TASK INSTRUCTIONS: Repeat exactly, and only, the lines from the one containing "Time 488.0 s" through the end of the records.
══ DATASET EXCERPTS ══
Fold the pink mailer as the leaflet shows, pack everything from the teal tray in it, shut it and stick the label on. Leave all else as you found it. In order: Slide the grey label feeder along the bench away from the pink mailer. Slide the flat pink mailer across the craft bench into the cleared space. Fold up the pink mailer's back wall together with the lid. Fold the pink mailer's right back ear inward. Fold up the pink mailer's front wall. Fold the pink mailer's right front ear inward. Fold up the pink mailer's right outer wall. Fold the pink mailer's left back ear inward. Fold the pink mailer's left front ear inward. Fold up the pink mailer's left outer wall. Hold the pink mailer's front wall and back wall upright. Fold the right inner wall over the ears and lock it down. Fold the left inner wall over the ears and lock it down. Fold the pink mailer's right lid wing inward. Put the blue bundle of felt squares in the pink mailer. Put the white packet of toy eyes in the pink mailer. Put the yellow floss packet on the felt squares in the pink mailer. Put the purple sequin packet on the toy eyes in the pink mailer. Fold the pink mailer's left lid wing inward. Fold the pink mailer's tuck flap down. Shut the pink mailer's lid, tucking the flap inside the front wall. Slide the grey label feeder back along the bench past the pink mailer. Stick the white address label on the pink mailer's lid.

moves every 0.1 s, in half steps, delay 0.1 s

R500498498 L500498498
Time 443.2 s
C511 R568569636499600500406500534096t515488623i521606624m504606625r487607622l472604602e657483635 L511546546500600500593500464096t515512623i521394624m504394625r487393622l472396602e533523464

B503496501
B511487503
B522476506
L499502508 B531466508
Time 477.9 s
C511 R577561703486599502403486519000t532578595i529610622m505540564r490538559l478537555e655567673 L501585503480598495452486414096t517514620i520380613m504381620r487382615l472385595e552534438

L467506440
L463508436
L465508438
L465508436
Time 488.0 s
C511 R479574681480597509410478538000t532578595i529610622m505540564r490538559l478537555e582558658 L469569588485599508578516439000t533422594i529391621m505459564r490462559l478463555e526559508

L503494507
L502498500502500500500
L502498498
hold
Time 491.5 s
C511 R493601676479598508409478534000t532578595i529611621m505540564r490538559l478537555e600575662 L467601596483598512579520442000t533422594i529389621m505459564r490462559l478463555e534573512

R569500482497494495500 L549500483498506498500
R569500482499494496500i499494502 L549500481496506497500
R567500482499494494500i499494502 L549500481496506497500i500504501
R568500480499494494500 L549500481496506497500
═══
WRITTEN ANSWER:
Time 488.0 s
C511 R479574681480597509410478538000t532578595i529610622m505540564r490538559l478537555e582558658 L469569588485599508578516439000t533422594i529391621m505459564r490462559l478463555e526559508

L503494507
L502498500502500500500
L502498498
hold
Time 491.5 s
C511 R493601676479598508409478534000t532578595i529611621m505540564r490538559l478537555e600575662 L467601596483598512579520442000t533422594i529389621m505459564r490462559l478463555e534573512

R569500482497494495500 L549500483498506498500
R569500482499494496500i499494502 L549500481496506497500
R567500482499494494500i499494502 L549500481496506497500i500504501
R568500480499494494500 L549500481496506497500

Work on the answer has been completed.